Celebrity: Greg Ryan

Greg RyanThis week pop star Greg Ryan has chosen tinned beans as his favourite invention of all time.

Food started to be stored in tins way back in 1825 as methods of storing food for longer were sought.During the French Revolutionary Wars, a hefty cash reward of 12,000 Francs was offered to any inventor who could come up with a cheap and effective method of preserving large amounts of food for the massive armies.

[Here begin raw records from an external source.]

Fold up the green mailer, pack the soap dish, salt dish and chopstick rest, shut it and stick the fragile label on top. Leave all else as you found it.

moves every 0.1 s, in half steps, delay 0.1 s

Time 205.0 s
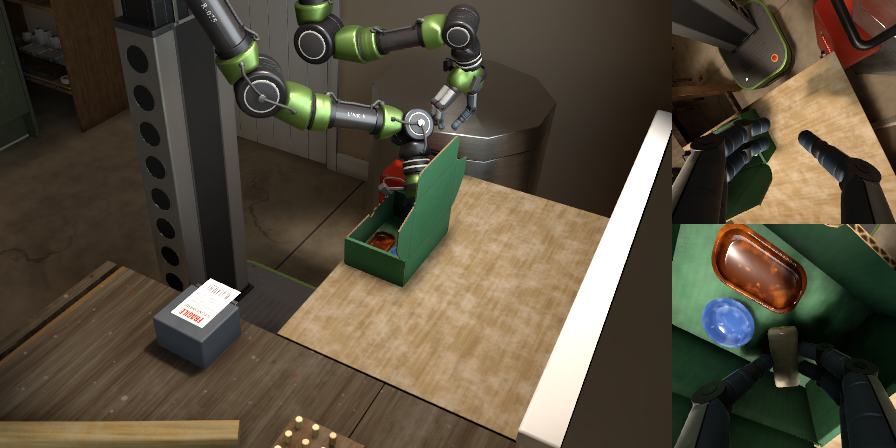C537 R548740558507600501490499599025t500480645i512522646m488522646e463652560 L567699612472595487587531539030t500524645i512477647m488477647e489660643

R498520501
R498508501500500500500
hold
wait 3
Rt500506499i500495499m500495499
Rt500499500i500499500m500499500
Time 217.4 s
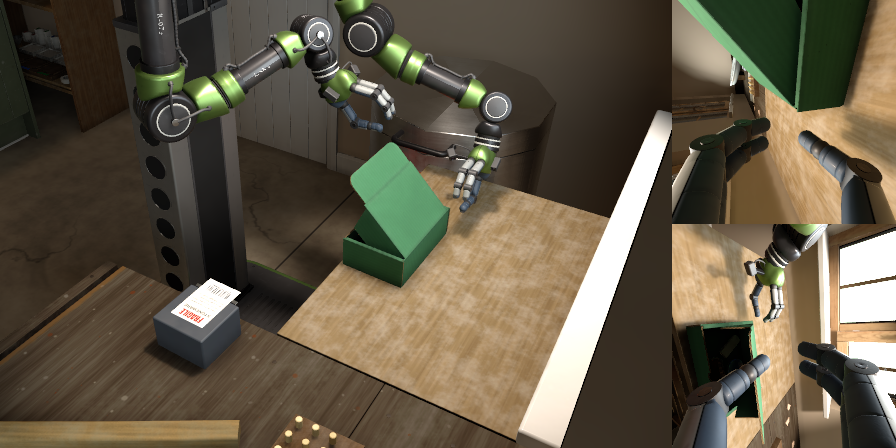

In 1809, the French confectioner Nicolas François Appert developed a method of vacuum-sealing food inside glass jars. However, glass containers were unsuitable for transportation. The glass jars were replaced with cylindrical tin or wrought-iron canisters (later shortened to "cans"), which were both cheaper and quicker to make and much more resilient than fragile glass jars.

Due to the danger posed by Clostridium Botulinum (the causative agent of botulism) and other pathogens, the only safe method of canning most foods was under conditions of both high heat and pressure, normally at temperatures of 240 - 250°F (116 - 121°C). Foods that must be pressure canned include most vegetables, meats, seafood, poultry, and dairy products.

Increasing mechanisation of the canning process, coupled with a huge increase in urban populations across Europe, resulted in a rising demand for tinned food.

Canned food also began to spread beyond Europe - Thomas Kensett established the first American canning factory in New York City in 1812, using improved tin-plated wrought-iron cans for preserving oysters, meats, fruits and vegetables.

A number of inventions and improvements followed, and by the 1860s, the time to cook food in sealed cans had been reduced from around six hours to only thirty minutes.

The humble can of beans, as you can see, has been around for some time.